需求,从文件中读取单词,计算单词的数量,并按照数量从大到小排序。
文件内容
wc.txt
tom jerry
henry jim
suse lusy
aaa bbb
ccc ddd
aaa eee
ccc eee
tom jim
henry jim
jim tom
代码内容:
import org.apache.log4j.{Level, Logger}
import org.apache.spark.{SparkConf, SparkContext}
object wordcount {
Logger.getLogger("org").setLevel(Level.WARN)
Logger.getLogger("org.eclipse.jetty.server").setLevel(Level.OFF)
def main(args: Array[String]): Unit = {
val conf = new SparkConf().setMaster("local").setAppName("wordcount")
conf.set("spark.testing.memory", "2147480000")
val sc = new SparkContext(conf)
val inputFile = "D:\\dev\\bigdata\\wc.txt"
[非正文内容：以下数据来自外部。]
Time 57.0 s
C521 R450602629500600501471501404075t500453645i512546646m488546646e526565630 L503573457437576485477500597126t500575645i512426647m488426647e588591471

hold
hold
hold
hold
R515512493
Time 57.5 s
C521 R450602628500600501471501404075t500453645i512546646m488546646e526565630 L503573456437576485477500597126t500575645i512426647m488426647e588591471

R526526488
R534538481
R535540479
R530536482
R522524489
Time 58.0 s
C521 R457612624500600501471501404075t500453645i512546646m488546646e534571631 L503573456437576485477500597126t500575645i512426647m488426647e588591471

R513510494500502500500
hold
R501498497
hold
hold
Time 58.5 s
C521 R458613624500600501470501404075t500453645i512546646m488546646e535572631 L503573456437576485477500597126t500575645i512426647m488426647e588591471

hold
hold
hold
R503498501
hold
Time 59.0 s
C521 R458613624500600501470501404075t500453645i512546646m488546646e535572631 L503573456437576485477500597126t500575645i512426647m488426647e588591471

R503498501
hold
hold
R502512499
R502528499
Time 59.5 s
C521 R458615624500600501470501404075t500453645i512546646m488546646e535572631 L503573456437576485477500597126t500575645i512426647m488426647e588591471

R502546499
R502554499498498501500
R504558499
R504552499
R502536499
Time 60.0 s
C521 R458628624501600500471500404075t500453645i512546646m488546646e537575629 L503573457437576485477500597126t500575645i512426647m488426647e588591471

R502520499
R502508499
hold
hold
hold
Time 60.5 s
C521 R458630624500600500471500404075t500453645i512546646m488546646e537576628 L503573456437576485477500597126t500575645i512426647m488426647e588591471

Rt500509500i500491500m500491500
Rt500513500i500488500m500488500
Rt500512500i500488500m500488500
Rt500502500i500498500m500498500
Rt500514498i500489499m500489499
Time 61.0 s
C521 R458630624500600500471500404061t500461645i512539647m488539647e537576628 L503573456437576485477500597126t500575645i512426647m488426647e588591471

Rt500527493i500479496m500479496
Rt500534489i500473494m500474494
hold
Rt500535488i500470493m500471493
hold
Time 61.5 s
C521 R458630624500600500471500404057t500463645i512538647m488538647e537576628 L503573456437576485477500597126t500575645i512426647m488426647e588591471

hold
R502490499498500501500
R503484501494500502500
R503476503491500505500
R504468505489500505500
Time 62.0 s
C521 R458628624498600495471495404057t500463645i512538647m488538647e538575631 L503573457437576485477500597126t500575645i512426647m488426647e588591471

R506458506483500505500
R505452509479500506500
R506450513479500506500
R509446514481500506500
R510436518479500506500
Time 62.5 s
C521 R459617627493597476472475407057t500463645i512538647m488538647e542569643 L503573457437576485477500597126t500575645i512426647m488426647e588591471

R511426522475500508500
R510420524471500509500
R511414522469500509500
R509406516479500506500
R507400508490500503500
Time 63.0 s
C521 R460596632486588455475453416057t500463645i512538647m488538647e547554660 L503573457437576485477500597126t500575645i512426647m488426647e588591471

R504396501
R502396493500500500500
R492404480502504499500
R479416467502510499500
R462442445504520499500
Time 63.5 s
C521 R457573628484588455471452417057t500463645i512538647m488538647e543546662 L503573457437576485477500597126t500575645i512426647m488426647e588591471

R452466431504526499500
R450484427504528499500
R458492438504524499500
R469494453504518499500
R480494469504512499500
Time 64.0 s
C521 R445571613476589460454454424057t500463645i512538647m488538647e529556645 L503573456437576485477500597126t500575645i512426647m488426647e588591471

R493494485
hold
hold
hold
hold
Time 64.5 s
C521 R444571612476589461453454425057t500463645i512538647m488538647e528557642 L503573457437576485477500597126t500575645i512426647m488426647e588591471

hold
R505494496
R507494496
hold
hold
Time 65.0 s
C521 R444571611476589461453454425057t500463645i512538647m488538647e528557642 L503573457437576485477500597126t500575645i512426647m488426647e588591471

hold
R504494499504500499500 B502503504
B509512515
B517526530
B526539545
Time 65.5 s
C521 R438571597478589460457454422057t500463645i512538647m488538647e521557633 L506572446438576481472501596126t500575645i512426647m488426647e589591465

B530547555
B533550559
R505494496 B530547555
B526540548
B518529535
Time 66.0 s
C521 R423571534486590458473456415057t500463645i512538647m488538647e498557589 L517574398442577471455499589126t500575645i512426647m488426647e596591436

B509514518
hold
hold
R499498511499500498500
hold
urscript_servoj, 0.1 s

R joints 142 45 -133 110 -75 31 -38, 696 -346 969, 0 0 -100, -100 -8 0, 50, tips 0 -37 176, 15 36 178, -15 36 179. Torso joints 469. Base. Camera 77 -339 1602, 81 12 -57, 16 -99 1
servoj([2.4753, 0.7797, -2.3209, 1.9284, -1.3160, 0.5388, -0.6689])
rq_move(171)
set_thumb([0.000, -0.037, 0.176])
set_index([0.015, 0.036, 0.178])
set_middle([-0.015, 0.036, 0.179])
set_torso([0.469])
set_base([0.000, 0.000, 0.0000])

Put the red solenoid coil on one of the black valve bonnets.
val rdd = sc.textFile(inputFile)
val result = rdd.flatMap(_.split(" ")).filter(_.size>0).map((_,1)).reduceByKey(_+_).sortBy(_._2,false)
result.foreach(println)
}
}
输出结果:
(jim,4)
(tom,3)
(eee,2)
(ccc,2)
(aaa,2)
(henry,2)
(bbb,1)
(ddd,1)
(lusy,1)
(jerry,1)
(suse,1)